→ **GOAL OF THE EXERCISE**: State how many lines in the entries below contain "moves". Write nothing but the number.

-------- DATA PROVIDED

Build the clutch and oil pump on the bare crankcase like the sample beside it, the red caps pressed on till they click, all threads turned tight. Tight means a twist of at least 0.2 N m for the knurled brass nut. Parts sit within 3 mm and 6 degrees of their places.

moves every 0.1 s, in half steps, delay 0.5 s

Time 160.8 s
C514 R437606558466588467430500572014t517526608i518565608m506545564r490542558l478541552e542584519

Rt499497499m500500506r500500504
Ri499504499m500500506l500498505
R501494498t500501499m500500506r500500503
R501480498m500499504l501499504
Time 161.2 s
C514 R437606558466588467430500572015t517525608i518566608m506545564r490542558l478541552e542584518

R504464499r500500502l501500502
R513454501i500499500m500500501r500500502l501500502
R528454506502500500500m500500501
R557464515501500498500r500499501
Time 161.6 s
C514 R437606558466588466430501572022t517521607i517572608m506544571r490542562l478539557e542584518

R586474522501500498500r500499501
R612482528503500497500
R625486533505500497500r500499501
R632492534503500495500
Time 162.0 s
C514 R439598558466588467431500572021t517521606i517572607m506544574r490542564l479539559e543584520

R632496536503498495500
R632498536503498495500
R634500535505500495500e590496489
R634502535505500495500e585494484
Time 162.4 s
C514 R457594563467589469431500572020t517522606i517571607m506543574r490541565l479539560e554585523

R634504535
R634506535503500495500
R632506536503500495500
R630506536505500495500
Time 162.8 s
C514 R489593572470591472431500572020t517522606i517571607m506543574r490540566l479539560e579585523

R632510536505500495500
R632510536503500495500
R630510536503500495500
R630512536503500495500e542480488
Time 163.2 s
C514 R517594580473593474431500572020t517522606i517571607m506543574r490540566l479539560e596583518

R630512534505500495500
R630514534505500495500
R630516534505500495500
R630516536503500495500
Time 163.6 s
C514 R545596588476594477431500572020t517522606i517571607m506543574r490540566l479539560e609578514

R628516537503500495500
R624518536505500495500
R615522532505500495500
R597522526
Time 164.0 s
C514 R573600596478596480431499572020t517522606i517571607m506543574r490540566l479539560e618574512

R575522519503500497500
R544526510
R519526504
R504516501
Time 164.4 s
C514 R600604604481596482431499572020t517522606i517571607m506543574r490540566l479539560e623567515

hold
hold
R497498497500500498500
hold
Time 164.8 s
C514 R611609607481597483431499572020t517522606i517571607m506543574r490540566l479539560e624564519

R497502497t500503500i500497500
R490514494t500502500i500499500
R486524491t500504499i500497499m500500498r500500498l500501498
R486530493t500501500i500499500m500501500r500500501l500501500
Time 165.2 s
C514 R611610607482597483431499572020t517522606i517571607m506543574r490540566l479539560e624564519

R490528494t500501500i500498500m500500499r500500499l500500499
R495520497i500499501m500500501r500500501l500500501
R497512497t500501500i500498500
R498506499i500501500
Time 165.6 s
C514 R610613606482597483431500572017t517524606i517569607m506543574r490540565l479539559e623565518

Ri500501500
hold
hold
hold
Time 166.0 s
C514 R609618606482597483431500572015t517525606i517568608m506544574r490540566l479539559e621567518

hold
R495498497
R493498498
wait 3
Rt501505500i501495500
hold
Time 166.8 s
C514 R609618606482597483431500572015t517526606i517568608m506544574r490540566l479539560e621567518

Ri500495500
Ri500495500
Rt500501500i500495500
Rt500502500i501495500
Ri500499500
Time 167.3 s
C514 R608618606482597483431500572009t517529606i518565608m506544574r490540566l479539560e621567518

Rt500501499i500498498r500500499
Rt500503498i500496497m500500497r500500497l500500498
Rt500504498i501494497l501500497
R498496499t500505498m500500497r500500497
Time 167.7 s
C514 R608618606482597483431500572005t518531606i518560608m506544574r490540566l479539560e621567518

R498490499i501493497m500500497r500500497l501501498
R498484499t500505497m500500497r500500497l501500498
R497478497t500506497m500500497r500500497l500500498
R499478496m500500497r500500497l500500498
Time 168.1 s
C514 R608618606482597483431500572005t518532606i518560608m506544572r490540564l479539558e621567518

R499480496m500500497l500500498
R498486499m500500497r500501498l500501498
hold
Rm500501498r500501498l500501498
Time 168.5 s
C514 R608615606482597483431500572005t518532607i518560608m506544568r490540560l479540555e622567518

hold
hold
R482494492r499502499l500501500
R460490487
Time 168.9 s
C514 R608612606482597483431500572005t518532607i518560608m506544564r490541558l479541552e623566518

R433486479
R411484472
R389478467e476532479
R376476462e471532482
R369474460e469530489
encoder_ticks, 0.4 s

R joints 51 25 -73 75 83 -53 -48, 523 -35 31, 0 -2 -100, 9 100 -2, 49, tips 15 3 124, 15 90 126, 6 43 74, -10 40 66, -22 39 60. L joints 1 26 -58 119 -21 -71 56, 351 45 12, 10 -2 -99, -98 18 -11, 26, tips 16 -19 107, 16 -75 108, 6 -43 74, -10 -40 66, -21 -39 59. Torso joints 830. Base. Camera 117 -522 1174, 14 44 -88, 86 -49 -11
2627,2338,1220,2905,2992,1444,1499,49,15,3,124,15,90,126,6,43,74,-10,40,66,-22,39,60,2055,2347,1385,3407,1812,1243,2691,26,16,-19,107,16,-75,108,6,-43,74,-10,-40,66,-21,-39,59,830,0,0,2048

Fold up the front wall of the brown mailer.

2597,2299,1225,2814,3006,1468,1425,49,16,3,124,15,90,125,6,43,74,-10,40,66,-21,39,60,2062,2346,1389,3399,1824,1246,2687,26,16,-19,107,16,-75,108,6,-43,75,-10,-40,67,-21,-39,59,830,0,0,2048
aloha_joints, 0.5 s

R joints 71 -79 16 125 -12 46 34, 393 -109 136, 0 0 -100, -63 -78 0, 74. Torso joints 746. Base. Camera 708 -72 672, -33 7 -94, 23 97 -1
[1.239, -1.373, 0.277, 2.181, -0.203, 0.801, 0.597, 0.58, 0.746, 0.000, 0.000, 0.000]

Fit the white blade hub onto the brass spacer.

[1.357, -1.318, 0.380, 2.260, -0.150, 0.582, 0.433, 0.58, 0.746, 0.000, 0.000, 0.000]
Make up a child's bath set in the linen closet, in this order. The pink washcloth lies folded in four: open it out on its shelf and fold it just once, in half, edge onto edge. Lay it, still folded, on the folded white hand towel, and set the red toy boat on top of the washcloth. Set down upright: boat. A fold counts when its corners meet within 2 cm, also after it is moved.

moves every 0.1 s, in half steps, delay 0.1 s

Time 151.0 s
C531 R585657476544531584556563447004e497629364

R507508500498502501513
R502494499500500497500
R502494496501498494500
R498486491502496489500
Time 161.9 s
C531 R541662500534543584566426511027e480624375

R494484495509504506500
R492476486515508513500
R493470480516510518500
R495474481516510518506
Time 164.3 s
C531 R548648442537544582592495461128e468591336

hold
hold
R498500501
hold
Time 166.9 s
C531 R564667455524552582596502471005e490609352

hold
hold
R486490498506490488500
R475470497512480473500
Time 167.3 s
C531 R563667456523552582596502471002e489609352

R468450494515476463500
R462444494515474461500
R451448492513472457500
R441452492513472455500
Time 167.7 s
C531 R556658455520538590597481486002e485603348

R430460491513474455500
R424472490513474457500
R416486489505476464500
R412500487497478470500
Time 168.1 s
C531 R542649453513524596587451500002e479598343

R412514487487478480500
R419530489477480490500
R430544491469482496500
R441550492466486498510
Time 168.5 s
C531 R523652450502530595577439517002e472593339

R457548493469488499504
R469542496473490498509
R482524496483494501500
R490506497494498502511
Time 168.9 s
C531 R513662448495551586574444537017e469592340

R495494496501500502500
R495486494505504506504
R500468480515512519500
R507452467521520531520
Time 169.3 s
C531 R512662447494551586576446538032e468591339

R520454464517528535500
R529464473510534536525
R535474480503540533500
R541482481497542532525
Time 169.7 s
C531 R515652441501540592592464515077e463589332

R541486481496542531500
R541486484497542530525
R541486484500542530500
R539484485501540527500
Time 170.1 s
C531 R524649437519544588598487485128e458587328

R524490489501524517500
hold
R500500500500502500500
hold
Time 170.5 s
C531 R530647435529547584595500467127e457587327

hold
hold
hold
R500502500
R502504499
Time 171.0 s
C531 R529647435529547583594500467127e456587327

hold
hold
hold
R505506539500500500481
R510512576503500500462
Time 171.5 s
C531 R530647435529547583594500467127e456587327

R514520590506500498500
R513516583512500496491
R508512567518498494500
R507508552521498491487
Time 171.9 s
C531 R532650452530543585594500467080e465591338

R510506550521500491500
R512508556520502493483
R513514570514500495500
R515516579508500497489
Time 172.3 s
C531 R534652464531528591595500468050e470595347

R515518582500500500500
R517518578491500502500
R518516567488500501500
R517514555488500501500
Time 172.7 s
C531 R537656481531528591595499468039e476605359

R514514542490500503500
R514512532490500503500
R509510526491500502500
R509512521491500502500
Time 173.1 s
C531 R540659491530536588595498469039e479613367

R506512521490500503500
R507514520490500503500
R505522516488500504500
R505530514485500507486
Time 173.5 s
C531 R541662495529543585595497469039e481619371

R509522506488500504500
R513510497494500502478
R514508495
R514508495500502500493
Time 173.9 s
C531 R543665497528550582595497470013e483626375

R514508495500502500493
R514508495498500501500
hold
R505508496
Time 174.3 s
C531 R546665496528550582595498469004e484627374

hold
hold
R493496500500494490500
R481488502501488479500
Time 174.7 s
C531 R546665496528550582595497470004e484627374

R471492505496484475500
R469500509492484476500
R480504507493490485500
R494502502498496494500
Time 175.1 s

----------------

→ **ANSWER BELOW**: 2